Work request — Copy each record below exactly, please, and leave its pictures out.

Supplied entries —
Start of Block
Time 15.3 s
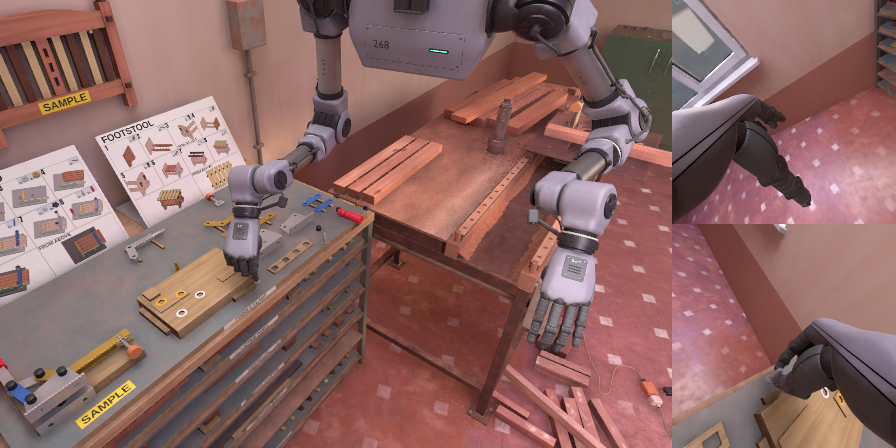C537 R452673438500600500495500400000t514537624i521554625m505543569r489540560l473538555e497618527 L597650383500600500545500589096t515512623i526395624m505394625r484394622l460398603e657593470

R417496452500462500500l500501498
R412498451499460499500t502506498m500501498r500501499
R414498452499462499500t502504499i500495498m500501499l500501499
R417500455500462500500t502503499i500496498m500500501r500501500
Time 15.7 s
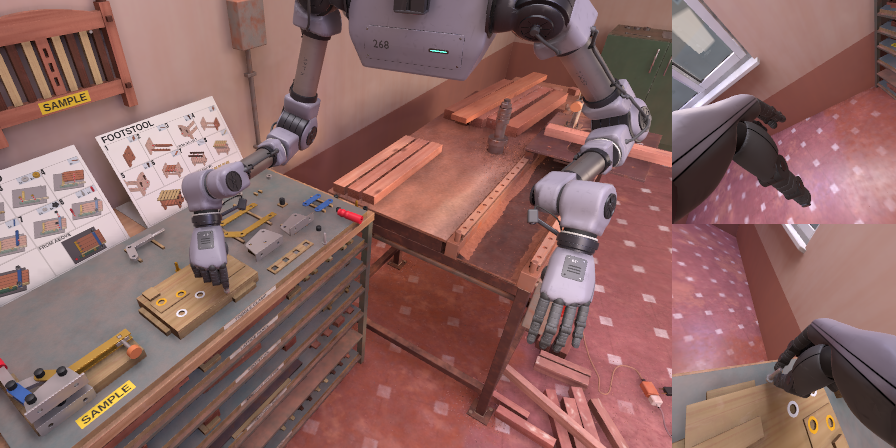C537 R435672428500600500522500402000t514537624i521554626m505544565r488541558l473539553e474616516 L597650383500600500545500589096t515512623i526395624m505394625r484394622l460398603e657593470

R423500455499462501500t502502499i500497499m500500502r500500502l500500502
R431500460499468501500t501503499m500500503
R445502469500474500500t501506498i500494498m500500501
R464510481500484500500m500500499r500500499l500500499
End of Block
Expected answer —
Time 15.3 s
C537 R452673438500600500495500400000t514537624i521554625m505543569r489540560l473538555e497618527 L597650383500600500545500589096t515512623i526395624m505394625r484394622l460398603e657593470

R417496452500462500500l500501498
R412498451499460499500t502506498m500501498r500501499
R414498452499462499500t502504499i500495498m500501499l500501499
R417500455500462500500t502503499i500496498m500500501r500501500
Time 15.7 s
C537 R435672428500600500522500402000t514537624i521554626m505544565r488541558l473539553e474616516 L597650383500600500545500589096t515512623i526395624m505394625r484394622l460398603e657593470

R423500455499462501500t502502499i500497499m500500502r500500502l500500502
R431500460499468501500t501503499m500500503
R445502469500474500500t501506498i500494498m500500501
R464510481500484500500m500500499r500500499l500500499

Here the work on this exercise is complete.